In the reaction : `MnO_(4)^(-)+xH^(+)+n e^(-)rarrMn^(2+)+yH_(2)O` What is the value of n :

To determine the value of \( n \) in the reaction: \[ \text{MnO}_4^{-} + x\text{H}^{+} + n e^{-} \rightarrow \text{Mn}^{2+} + y\text{H}_2\text{O} \] we will follow these steps: ### Step 1: Determine the change in oxidation state - The oxidation state of manganese in \(\text{MnO}_4^{-}\) is \( +7 \). - The oxidation state of manganese in \(\text{Mn}^{2+}\) is \( +2 \). - The change in oxidation state is calculated as: \[ \text{Change} = +7 - (+2) = 5 \] ### Step 2: Balance the manganese atoms - There is one manganese atom on both sides of the equation: \[ \text{1 Mn on the left} \quad \text{and} \quad \text{1 Mn on the right} \] - Therefore, the manganese atoms are already balanced. ### Step 3: Balance the oxygen atoms - The left side has 4 oxygen atoms from \(\text{MnO}_4^{-}\). - We can balance the oxygen atoms by adding water (\(\text{H}_2\text{O}\)) on the right side: \[ \text{4 O from } \text{MnO}_4^{-} \rightarrow \text{4 H}_2\text{O} \] - Thus, \( y = 4 \). ### Step 4: Balance the hydrogen atoms - Each water molecule contributes 2 hydrogen atoms. Therefore, 4 water molecules contribute: \[ 4 \times 2 = 8 \text{ H atoms} \] - To balance the 8 hydrogen atoms, we need to add \( 8 \text{H}^{+} \) ions on the left side: \[ x = 8 \] ### Step 5: Balance the charge - Now we need to balance the charges on both sides of the equation. - On the left side: \[ \text{Charge} = -1 (\text{from } \text{MnO}_4^{-}) + 8 (\text{from } 8\text{H}^{+}) = +7 \] - On the right side: \[ \text{Charge} = +2 (\text{from } \text{Mn}^{2+}) \] - To balance the charges, we need to add electrons (\( e^{-} \)) to the left side.
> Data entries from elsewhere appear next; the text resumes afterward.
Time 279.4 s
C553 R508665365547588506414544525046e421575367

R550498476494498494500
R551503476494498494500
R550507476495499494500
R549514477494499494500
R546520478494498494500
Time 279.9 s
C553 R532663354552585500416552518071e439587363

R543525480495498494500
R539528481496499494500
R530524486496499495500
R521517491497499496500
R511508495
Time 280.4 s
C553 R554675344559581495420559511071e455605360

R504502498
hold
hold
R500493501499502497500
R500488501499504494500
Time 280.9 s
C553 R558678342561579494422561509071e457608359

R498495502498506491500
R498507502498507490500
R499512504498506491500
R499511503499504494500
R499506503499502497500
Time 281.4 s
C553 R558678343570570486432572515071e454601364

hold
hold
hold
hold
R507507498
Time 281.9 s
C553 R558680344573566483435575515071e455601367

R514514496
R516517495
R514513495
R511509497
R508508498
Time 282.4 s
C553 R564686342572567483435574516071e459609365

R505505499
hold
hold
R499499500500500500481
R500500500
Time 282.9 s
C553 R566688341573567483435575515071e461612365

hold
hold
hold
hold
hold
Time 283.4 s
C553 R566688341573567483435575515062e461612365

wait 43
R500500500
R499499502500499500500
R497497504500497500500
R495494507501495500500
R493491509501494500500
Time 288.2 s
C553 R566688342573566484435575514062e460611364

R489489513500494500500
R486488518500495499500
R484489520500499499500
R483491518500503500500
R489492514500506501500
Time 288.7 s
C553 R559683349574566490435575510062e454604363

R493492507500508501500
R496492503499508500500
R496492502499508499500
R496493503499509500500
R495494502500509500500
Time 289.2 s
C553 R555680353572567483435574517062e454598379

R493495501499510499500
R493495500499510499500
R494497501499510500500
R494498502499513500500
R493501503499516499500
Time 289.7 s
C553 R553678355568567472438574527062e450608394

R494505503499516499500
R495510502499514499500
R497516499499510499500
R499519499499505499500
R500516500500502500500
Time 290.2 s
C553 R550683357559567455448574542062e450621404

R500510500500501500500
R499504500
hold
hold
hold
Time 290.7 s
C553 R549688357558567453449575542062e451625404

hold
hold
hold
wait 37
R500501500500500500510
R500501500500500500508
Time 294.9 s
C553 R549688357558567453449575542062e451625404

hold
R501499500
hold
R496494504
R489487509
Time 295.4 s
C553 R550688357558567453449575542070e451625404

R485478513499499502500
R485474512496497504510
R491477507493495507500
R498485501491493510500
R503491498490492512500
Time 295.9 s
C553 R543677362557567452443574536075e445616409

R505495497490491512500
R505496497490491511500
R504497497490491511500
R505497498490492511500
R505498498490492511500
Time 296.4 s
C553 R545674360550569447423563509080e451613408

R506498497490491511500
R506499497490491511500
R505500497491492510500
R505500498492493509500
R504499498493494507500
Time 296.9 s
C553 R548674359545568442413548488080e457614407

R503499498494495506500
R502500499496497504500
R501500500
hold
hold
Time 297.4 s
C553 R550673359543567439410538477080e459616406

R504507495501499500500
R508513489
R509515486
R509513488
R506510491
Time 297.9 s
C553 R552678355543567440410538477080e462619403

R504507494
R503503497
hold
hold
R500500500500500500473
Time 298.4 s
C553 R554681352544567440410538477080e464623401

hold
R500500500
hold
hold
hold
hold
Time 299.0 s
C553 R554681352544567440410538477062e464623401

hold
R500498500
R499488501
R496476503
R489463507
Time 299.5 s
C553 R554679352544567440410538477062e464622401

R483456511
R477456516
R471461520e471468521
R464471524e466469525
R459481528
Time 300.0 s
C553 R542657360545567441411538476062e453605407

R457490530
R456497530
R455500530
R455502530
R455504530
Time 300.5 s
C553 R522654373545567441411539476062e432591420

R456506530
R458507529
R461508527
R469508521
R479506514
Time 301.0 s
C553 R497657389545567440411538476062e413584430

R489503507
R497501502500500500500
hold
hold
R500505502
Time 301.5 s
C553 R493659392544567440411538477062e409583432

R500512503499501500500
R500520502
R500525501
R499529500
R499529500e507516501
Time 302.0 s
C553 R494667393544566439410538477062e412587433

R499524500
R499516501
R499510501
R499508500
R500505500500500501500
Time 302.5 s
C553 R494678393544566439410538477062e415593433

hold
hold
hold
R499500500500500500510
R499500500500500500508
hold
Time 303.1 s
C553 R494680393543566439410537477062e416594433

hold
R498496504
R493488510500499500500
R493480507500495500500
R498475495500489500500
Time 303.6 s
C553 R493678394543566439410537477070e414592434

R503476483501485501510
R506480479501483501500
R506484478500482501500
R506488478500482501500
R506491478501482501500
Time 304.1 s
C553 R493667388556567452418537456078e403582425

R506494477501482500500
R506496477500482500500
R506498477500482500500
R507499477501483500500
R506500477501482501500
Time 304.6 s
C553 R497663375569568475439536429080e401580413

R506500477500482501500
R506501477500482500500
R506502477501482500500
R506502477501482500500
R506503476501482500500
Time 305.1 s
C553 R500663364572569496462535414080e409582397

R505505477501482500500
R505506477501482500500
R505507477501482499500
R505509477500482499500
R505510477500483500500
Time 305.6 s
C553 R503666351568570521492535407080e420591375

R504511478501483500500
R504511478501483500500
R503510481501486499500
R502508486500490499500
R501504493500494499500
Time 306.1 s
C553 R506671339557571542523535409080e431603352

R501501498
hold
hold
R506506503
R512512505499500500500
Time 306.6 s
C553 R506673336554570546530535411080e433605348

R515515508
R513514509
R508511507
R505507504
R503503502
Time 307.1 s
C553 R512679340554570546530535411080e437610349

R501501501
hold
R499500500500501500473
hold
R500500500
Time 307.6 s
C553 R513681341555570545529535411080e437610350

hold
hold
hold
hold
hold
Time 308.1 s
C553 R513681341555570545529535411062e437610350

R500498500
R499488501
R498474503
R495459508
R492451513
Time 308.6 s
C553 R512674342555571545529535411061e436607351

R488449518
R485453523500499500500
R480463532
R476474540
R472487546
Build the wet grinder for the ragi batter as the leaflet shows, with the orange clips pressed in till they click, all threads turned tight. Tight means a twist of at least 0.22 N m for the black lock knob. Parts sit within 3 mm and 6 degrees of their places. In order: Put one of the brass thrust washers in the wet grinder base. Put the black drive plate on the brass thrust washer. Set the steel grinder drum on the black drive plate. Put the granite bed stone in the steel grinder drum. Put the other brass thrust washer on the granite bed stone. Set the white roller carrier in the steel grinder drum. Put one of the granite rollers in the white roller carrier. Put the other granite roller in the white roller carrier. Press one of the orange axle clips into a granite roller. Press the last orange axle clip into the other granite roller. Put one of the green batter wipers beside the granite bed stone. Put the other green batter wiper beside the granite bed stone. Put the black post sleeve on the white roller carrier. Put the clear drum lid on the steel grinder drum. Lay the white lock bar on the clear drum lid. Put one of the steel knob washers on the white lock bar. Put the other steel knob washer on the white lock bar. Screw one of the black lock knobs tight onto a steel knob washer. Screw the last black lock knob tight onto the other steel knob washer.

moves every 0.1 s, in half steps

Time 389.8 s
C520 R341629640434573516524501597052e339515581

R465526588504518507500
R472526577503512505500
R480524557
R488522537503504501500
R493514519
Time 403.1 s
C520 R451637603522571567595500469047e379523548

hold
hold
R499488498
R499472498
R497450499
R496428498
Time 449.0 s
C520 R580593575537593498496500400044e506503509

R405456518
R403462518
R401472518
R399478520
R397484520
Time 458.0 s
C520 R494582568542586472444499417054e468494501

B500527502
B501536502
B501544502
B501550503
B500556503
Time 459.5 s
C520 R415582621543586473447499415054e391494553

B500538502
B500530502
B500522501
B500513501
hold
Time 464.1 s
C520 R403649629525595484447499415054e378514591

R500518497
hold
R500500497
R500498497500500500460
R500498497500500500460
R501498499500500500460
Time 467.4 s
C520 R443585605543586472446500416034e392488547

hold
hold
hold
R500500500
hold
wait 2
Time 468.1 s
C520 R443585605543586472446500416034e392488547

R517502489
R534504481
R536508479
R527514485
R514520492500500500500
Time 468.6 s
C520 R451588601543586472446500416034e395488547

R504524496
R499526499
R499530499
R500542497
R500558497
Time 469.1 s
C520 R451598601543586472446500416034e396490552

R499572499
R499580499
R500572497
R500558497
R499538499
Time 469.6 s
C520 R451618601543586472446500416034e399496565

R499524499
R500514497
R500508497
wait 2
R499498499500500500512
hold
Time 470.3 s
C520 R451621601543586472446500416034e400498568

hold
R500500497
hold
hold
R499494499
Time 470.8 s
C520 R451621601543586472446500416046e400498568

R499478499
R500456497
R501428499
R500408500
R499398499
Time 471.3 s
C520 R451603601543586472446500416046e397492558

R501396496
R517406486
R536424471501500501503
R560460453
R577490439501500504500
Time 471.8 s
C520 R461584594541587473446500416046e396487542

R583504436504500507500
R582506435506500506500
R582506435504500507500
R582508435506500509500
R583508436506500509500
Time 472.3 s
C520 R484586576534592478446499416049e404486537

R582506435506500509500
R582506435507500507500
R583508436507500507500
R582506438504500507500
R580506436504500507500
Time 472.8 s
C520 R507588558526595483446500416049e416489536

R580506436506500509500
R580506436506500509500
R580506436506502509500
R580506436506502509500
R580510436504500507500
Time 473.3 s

Let \( n \) be the number of electrons: \[ +7 - n = +2 \] - Rearranging gives: \[ n = 7 - 2 = 5 \] ### Conclusion The value of \( n \) is \( 5 \). ### Summary - The balanced reaction is: \[ \text{MnO}_4^{-} + 8\text{H}^{+} + 5 e^{-} \rightarrow \text{Mn}^{2+} + 4\text{H}_2\text{O} \]